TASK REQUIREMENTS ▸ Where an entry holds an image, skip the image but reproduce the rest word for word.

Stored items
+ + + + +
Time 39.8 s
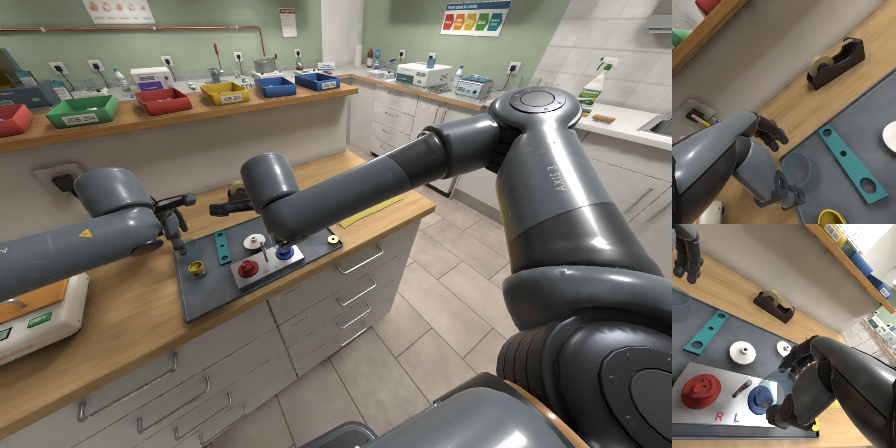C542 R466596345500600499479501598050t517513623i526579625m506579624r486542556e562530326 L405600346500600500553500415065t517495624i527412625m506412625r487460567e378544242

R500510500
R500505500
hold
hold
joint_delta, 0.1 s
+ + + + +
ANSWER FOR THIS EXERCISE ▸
Time 39.8 s
C542 R466596345500600499479501598050t517513623i526579625m506579624r486542556e562530326 L405600346500600500553500415065t517495624i527412625m506412625r487460567e378544242

R500510500
R500505500
hold
hold
joint_delta, 0.1 s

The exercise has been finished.